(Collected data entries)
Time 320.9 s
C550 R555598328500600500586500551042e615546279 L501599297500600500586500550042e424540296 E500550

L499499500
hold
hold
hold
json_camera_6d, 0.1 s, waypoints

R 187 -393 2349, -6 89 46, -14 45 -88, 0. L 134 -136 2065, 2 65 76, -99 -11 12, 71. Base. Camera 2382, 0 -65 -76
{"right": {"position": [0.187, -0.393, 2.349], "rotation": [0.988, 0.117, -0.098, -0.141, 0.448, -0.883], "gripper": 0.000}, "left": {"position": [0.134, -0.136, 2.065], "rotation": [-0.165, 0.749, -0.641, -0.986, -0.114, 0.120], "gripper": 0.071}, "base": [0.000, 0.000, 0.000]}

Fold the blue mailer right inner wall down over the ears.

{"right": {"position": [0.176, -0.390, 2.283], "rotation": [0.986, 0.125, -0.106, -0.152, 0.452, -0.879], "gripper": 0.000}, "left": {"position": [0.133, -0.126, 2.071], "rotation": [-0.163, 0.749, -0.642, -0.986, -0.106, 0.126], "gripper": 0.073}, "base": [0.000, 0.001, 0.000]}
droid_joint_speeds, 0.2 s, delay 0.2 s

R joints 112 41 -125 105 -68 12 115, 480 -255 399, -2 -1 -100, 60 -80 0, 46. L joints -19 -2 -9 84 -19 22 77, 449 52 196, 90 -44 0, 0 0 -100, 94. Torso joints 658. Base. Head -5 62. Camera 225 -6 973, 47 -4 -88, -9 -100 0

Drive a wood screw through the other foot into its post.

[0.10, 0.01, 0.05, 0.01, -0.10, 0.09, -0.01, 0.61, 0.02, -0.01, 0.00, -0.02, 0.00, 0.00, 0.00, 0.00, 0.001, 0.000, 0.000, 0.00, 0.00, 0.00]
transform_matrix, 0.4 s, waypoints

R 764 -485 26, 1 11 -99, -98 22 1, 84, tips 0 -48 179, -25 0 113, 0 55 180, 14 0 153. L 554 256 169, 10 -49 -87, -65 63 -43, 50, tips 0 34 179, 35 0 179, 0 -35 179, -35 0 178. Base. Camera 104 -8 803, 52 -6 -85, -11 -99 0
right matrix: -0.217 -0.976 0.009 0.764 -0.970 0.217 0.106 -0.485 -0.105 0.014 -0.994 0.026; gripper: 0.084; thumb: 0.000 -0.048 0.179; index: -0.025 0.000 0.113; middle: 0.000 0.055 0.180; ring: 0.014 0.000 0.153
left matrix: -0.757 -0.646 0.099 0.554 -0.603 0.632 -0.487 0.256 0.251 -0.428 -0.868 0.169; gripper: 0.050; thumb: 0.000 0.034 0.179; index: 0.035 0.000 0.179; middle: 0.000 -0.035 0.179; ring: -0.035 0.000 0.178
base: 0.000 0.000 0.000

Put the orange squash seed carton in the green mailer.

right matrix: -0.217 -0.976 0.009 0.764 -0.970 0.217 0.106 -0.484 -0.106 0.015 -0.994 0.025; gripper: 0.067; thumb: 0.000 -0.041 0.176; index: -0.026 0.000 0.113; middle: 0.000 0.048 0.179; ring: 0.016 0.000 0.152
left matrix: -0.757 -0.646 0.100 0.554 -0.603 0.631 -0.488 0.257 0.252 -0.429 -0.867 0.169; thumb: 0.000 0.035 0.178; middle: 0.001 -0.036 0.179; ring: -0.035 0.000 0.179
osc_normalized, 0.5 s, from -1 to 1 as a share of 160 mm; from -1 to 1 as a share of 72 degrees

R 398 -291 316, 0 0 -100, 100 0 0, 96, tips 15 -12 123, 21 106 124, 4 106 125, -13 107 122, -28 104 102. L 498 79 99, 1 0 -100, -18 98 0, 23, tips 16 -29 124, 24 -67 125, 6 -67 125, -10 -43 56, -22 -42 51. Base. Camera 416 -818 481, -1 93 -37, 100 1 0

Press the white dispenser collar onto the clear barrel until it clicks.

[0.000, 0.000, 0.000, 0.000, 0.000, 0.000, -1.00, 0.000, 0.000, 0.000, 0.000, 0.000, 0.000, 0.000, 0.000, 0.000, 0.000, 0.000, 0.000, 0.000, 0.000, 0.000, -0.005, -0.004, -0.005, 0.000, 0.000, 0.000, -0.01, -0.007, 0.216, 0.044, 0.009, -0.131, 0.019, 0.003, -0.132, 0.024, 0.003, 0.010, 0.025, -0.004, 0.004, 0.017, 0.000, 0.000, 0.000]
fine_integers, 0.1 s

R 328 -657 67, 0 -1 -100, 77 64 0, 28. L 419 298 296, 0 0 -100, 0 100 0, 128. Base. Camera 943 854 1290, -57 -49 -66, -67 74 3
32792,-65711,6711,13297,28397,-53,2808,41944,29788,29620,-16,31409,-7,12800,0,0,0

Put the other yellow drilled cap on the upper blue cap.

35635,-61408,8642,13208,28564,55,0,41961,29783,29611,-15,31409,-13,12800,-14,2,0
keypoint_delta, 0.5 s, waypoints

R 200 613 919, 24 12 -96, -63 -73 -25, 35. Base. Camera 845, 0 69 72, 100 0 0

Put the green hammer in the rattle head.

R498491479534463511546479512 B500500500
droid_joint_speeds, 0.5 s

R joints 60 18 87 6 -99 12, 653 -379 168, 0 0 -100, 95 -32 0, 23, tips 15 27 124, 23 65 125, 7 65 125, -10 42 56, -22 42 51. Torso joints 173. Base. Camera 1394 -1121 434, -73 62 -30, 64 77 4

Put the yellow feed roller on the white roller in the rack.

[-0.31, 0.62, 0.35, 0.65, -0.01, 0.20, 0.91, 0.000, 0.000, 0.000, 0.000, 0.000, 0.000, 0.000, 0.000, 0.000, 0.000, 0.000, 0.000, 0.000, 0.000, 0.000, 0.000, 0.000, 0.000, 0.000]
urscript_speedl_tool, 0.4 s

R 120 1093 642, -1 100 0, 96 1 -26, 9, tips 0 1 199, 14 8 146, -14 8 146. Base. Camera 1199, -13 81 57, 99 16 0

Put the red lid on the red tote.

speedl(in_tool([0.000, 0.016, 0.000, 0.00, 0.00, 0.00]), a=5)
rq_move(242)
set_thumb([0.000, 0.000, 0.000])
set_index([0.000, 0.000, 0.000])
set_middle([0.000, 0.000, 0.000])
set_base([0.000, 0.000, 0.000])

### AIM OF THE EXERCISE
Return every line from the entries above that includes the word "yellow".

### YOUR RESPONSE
Put the other yellow drilled cap on the upper blue cap.
Put the yellow feed roller on the white roller in the rack.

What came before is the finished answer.